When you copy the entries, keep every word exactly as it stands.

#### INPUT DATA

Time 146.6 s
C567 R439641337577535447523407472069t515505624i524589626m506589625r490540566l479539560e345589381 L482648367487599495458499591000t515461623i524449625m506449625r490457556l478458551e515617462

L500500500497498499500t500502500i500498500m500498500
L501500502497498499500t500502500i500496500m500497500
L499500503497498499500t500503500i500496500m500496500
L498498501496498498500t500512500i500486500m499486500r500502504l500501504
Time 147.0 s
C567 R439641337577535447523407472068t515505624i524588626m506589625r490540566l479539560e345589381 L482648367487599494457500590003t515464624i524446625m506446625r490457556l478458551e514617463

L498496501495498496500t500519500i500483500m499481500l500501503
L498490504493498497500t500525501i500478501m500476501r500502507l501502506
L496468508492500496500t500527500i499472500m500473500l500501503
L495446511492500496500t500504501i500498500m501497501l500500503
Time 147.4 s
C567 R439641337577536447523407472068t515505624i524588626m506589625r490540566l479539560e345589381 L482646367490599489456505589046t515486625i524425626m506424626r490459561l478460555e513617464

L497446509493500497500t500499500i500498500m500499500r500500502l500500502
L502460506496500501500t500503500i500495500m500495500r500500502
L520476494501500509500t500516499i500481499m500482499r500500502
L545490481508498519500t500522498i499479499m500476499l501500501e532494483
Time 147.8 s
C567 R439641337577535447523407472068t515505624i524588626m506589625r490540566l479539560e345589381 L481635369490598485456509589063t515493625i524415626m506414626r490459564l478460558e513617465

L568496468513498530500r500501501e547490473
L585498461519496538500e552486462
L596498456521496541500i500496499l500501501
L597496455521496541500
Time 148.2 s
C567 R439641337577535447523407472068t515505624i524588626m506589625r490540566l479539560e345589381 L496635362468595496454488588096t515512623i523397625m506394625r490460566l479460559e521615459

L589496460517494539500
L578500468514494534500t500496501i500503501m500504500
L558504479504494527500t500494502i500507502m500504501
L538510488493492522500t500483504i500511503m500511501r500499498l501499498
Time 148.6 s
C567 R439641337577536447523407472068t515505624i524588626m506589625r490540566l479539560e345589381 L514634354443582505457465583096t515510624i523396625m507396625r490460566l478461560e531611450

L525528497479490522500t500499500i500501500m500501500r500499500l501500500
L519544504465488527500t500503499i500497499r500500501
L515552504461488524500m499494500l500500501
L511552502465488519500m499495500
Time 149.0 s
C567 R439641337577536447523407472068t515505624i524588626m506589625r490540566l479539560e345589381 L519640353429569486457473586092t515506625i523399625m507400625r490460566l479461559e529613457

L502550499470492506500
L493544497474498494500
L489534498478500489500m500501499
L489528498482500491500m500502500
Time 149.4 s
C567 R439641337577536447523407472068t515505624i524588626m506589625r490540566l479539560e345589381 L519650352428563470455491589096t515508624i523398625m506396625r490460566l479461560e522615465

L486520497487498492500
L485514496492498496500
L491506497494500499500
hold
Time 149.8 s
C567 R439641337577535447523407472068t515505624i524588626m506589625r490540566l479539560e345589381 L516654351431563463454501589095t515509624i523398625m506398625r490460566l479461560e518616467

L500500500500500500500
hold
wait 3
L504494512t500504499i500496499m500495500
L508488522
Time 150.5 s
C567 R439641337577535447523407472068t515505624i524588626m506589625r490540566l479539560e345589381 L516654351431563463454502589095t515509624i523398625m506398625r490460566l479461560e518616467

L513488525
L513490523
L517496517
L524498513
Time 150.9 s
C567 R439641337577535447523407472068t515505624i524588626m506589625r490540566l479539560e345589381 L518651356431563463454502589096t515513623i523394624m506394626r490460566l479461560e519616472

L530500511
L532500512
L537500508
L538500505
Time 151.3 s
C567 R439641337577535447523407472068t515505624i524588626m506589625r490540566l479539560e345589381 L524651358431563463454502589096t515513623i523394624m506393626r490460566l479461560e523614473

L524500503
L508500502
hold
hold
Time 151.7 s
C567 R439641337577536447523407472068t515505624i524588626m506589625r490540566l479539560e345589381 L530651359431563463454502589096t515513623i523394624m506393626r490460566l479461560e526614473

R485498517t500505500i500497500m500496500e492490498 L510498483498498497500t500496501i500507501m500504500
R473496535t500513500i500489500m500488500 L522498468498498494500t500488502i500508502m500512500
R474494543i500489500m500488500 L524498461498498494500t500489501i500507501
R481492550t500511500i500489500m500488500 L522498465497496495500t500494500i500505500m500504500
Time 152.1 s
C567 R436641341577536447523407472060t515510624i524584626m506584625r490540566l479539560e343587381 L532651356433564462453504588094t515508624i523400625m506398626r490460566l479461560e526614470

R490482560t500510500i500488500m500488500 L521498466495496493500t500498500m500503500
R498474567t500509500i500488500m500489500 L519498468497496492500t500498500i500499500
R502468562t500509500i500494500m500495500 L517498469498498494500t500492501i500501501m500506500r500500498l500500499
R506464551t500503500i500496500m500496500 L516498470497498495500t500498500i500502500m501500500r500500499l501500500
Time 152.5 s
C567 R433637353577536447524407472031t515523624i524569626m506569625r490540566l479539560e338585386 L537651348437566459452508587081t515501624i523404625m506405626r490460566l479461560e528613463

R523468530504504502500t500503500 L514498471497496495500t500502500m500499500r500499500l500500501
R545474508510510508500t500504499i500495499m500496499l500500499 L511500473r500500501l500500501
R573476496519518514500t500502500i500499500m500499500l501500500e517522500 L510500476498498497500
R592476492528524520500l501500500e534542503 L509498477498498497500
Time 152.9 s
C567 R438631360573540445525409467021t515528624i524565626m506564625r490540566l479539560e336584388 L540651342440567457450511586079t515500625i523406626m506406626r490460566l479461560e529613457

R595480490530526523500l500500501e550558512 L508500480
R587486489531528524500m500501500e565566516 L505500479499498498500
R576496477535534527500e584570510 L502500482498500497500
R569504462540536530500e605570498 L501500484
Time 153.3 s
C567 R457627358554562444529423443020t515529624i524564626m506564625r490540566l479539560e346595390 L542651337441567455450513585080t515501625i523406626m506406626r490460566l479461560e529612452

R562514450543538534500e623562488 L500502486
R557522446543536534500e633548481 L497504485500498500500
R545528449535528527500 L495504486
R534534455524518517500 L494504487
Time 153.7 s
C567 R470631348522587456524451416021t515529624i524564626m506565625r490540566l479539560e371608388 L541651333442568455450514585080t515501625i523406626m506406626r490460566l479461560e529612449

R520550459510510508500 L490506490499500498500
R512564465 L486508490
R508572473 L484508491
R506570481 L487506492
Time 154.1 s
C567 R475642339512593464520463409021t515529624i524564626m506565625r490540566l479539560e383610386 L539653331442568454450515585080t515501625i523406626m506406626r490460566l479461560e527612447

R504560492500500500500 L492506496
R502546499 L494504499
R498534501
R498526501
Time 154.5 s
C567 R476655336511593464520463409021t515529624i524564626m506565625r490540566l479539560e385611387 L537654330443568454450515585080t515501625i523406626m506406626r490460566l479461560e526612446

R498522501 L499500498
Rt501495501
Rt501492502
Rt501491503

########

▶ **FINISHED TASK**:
Time 146.6 s
C567 R439641337577535447523407472069t515505624i524589626m506589625r490540566l479539560e345589381 L482648367487599495458499591000t515461623i524449625m506449625r490457556l478458551e515617462

L500500500497498499500t500502500i500498500m500498500
L501500502497498499500t500502500i500496500m500497500
L499500503497498499500t500503500i500496500m500496500
L498498501496498498500t500512500i500486500m499486500r500502504l500501504
Time 147.0 s
C567 R439641337577535447523407472068t515505624i524588626m506589625r490540566l479539560e345589381 L482648367487599494457500590003t515464624i524446625m506446625r490457556l478458551e514617463

L498496501495498496500t500519500i500483500m499481500l500501503
L498490504493498497500t500525501i500478501m500476501r500502507l501502506
L496468508492500496500t500527500i499472500m500473500l500501503
L495446511492500496500t500504501i500498500m501497501l500500503
Time 147.4 s
C567 R439641337577536447523407472068t515505624i524588626m506589625r490540566l479539560e345589381 L482646367490599489456505589046t515486625i524425626m506424626r490459561l478460555e513617464

L497446509493500497500t500499500i500498500m500499500r500500502l500500502
L502460506496500501500t500503500i500495500m500495500r500500502
L520476494501500509500t500516499i500481499m500482499r500500502
L545490481508498519500t500522498i499479499m500476499l501500501e532494483
Time 147.8 s
C567 R439641337577535447523407472068t515505624i524588626m506589625r490540566l479539560e345589381 L481635369490598485456509589063t515493625i524415626m506414626r490459564l478460558e513617465

L568496468513498530500r500501501e547490473
L585498461519496538500e552486462
L596498456521496541500i500496499l500501501
L597496455521496541500
Time 148.2 s
C567 R439641337577535447523407472068t515505624i524588626m506589625r490540566l479539560e345589381 L496635362468595496454488588096t515512623i523397625m506394625r490460566l479460559e521615459

L589496460517494539500
L578500468514494534500t500496501i500503501m500504500
L558504479504494527500t500494502i500507502m500504501
L538510488493492522500t500483504i500511503m500511501r500499498l501499498
Time 148.6 s
C567 R439641337577536447523407472068t515505624i524588626m506589625r490540566l479539560e345589381 L514634354443582505457465583096t515510624i523396625m507396625r490460566l478461560e531611450

L525528497479490522500t500499500i500501500m500501500r500499500l501500500
L519544504465488527500t500503499i500497499r500500501
L515552504461488524500m499494500l500500501
L511552502465488519500m499495500
Time 149.0 s
C567 R439641337577536447523407472068t515505624i524588626m506589625r490540566l479539560e345589381 L519640353429569486457473586092t515506625i523399625m507400625r490460566l479461559e529613457

L502550499470492506500
L493544497474498494500
L489534498478500489500m500501499
L489528498482500491500m500502500
Time 149.4 s
C567 R439641337577536447523407472068t515505624i524588626m506589625r490540566l479539560e345589381 L519650352428563470455491589096t515508624i523398625m506396625r490460566l479461560e522615465

L486520497487498492500
L485514496492498496500
L491506497494500499500
hold
Time 149.8 s
C567 R439641337577535447523407472068t515505624i524588626m506589625r490540566l479539560e345589381 L516654351431563463454501589095t515509624i523398625m506398625r490460566l479461560e518616467

L500500500500500500500
hold
wait 3
L504494512t500504499i500496499m500495500
L508488522
Time 150.5 s
C567 R439641337577535447523407472068t515505624i524588626m506589625r490540566l479539560e345589381 L516654351431563463454502589095t515509624i523398625m506398625r490460566l479461560e518616467

L513488525
L513490523
L517496517
L524498513
Time 150.9 s
C567 R439641337577535447523407472068t515505624i524588626m506589625r490540566l479539560e345589381 L518651356431563463454502589096t515513623i523394624m506394626r490460566l479461560e519616472

L530500511
L532500512
L537500508
L538500505
Time 151.3 s
C567 R439641337577535447523407472068t515505624i524588626m506589625r490540566l479539560e345589381 L524651358431563463454502589096t515513623i523394624m506393626r490460566l479461560e523614473

L524500503
L508500502
hold
hold
Time 151.7 s
C567 R439641337577536447523407472068t515505624i524588626m506589625r490540566l479539560e345589381 L530651359431563463454502589096t515513623i523394624m506393626r490460566l479461560e526614473

R485498517t500505500i500497500m500496500e492490498 L510498483498498497500t500496501i500507501m500504500
R473496535t500513500i500489500m500488500 L522498468498498494500t500488502i500508502m500512500
R474494543i500489500m500488500 L524498461498498494500t500489501i500507501
R481492550t500511500i500489500m500488500 L522498465497496495500t500494500i500505500m500504500
Time 152.1 s
C567 R436641341577536447523407472060t515510624i524584626m506584625r490540566l479539560e343587381 L532651356433564462453504588094t515508624i523400625m506398626r490460566l479461560e526614470

R490482560t500510500i500488500m500488500 L521498466495496493500t500498500m500503500
R498474567t500509500i500488500m500489500 L519498468497496492500t500498500i500499500
R502468562t500509500i500494500m500495500 L517498469498498494500t500492501i500501501m500506500r500500498l500500499
R506464551t500503500i500496500m500496500 L516498470497498495500t500498500i500502500m501500500r500500499l501500500
Time 152.5 s
C567 R433637353577536447524407472031t515523624i524569626m506569625r490540566l479539560e338585386 L537651348437566459452508587081t515501624i523404625m506405626r490460566l479461560e528613463

R523468530504504502500t500503500 L514498471497496495500t500502500m500499500r500499500l500500501
R545474508510510508500t500504499i500495499m500496499l500500499 L511500473r500500501l500500501
R573476496519518514500t500502500i500499500m500499500l501500500e517522500 L510500476498498497500
R592476492528524520500l501500500e534542503 L509498477498498497500
Time 152.9 s
C567 R438631360573540445525409467021t515528624i524565626m506564625r490540566l479539560e336584388 L540651342440567457450511586079t515500625i523406626m506406626r490460566l479461560e529613457

R595480490530526523500l500500501e550558512 L508500480
R587486489531528524500m500501500e565566516 L505500479499498498500
R576496477535534527500e584570510 L502500482498500497500
R569504462540536530500e605570498 L501500484
Time 153.3 s
C567 R457627358554562444529423443020t515529624i524564626m506564625r490540566l479539560e346595390 L542651337441567455450513585080t515501625i523406626m506406626r490460566l479461560e529612452

R562514450543538534500e623562488 L500502486
R557522446543536534500e633548481 L497504485500498500500
R545528449535528527500 L495504486
R534534455524518517500 L494504487
Time 153.7 s
C567 R470631348522587456524451416021t515529624i524564626m506565625r490540566l479539560e371608388 L541651333442568455450514585080t515501625i523406626m506406626r490460566l479461560e529612449

R520550459510510508500 L490506490499500498500
R512564465 L486508490
R508572473 L484508491
R506570481 L487506492
Time 154.1 s
C567 R475642339512593464520463409021t515529624i524564626m506565625r490540566l479539560e383610386 L539653331442568454450515585080t515501625i523406626m506406626r490460566l479461560e527612447

R504560492500500500500 L492506496
R502546499 L494504499
R498534501
R498526501
Time 154.5 s
C567 R476655336511593464520463409021t515529624i524564626m506565625r490540566l479539560e385611387 L537654330443568454450515585080t515501625i523406626m506406626r490460566l479461560e526612446

R498522501 L499500498
Rt501495501
Rt501492502
Rt501491503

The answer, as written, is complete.